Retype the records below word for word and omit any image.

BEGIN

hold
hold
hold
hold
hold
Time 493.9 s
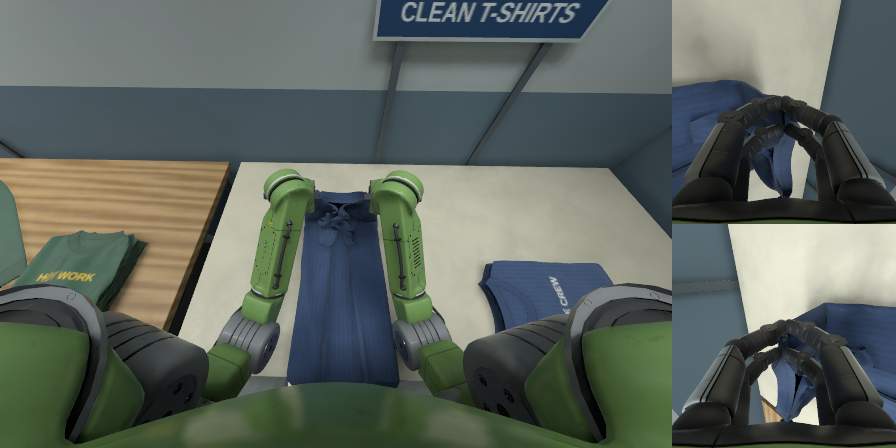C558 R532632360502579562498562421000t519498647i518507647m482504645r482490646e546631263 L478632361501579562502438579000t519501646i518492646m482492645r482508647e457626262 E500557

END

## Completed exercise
hold
hold
hold
hold
hold
Time 493.9 s
C558 R532632360502579562498562421000t519498647i518507647m482504645r482490646e546631263 L478632361501579562502438579000t519501646i518492646m482492645r482508647e457626262 E500557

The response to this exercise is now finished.